I always find it laughable that people think the UNCLOS arbitration will force our hand, or can even claim we violate the law. Truth of the matter is, we have the "ace card" which turn UNCLOS into a game of "he says, she says", endless debate without ever providing concrete evidence. Shall we look at our "ace card"?

To understand UNCLOS, everyone must understand that each country has the "right" to make a declaration before ratification of any new law on UNCLOS for what each states agree and NOT agree.

China made this "key" statement, which is extremely important regarding dispute settlement and UNCLOS.



Shall we look in detail of what we will not agree when ratifying the new law?


Shall we look deeper in the Article 15, 74, 83 that we did not agree with?



Fact is we do not accept these articles and disputing states have no right to infringe on our territorial claim when we agreed when ratified UNCLOS. These are what we said when ratified:

"The People's Republic of China reaffirms its sovereignty over all its archipelagos and islands as listed in article 2 of the Law of the People's Republic of China on the territorial sea and the contiguous zone, which was promulgated on 25 February 1992."

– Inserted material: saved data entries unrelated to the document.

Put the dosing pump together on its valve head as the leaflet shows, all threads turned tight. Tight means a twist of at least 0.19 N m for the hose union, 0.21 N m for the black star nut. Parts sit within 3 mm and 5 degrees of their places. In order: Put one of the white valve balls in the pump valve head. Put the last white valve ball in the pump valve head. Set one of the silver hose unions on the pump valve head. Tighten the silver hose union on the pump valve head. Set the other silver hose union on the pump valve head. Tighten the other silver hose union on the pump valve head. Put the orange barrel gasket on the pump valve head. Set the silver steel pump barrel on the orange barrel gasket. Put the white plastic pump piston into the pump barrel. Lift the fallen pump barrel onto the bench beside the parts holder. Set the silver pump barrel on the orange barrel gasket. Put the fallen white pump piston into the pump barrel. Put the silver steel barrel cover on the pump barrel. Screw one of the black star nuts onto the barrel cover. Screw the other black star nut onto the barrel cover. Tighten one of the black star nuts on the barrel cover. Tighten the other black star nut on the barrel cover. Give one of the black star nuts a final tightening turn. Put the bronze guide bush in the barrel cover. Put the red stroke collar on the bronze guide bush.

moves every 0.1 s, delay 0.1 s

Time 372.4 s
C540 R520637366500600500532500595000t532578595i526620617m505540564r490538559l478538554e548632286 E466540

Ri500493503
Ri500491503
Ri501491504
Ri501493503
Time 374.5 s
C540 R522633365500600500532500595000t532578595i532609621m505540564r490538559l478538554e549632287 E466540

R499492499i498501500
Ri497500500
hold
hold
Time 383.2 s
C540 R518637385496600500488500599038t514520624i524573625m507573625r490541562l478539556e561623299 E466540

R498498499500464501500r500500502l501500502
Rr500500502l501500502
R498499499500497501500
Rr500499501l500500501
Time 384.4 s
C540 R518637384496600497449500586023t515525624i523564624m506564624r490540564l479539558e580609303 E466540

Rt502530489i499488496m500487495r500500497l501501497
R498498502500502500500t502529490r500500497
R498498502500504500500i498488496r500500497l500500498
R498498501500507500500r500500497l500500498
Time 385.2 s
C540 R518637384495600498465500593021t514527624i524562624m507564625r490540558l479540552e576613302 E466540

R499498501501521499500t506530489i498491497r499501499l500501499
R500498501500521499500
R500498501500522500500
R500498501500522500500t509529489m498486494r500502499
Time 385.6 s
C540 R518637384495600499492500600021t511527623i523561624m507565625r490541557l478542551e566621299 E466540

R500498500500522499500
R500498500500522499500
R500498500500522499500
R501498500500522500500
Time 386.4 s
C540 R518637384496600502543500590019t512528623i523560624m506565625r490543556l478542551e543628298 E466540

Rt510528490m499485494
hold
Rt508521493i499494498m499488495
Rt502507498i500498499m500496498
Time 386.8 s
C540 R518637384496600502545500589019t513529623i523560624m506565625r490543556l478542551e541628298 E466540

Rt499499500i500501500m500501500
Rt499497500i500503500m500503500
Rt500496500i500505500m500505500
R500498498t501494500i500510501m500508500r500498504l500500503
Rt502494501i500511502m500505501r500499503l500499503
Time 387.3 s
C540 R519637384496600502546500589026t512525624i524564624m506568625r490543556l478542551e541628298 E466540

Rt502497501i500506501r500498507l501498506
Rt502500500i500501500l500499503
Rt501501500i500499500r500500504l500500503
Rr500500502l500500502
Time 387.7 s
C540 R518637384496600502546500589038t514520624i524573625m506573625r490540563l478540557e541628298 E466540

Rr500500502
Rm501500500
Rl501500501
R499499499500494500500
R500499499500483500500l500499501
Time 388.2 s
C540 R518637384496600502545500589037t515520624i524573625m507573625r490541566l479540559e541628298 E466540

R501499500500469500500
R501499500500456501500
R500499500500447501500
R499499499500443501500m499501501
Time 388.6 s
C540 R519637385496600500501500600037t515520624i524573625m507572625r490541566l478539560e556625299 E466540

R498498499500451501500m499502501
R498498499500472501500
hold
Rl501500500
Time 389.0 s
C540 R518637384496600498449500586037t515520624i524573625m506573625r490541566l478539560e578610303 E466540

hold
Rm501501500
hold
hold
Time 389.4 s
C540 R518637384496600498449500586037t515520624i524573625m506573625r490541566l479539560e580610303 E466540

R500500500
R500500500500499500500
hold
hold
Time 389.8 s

In other words, we always reaffirm our territorial claims. It is up to other dispute parties to prove our territorial claims are invalid, which is a tough task considered we have many historical evidence, treaties, and among the legal right of acquiescence of disputing states. If you understand the legal definition of "Acquiescence" in the court of law, you will understand why our territorial rights are unchallenged.

So why didn't we agree to arbitration, you may ask, if we are confident to win any territorial dispute? It's simple. First, there is no legal procedure that can force our hand. Second, we did not violate any UNCLOS by making that "Declaration" and as such UNCLOS credibility is intact when a great power, as China, did not break any agreements we obligated to follow... And lastly, the 9-dotted line may lack sufficient "moral" justification to make a claim, which is why we are hesitated to clearly clarified as a strategic attempt to keep disputing countries from "guessing" or attempting to understand a strategy to advance their interest.

We can win all territorial disputes in the court of law but we will lose the moral justification. We understand this, which is why we will not go to arbitration.

First off, let me start with this question. Do you think you can do a better job in leading the free world?

When you ratified the UNCLOS in 1996, you made a statement that you enjoy sovereign rights over its exclusive economic zone of 200 nm and the continental shelf. You also stated a law it passed in 1992 claiming islands in South China Sea including Taiwan and other disputed islands. Keep in mind that the UNCLOS was written in 1982. In both statements, Your country also stated that you will abide and respect the international law.

If others are to respect China's 200nm EEZ and continental shelf, then you should in return respect your neighbors' territories. Even if you do not accept Sec 2 of Part XV of the Convention (which China did in 2006), Art 74 and 76 clearly defines the issue in South China Sea.

Going back to my question above, You are establishing yourself as a major player in the world. But if you want the whole world to listen, you should not treat your neighbor like this. If you really want to settle the dispute then there are several choices.

1. Choice of procedure under article 287 of the Convention
2. International Court of Justice
3. International Tribunal for the Law of the Sea
4. Arbitrators and Conciliators

Clearly, you don't want any international involvement because you don't want the international community to see you for what you really are.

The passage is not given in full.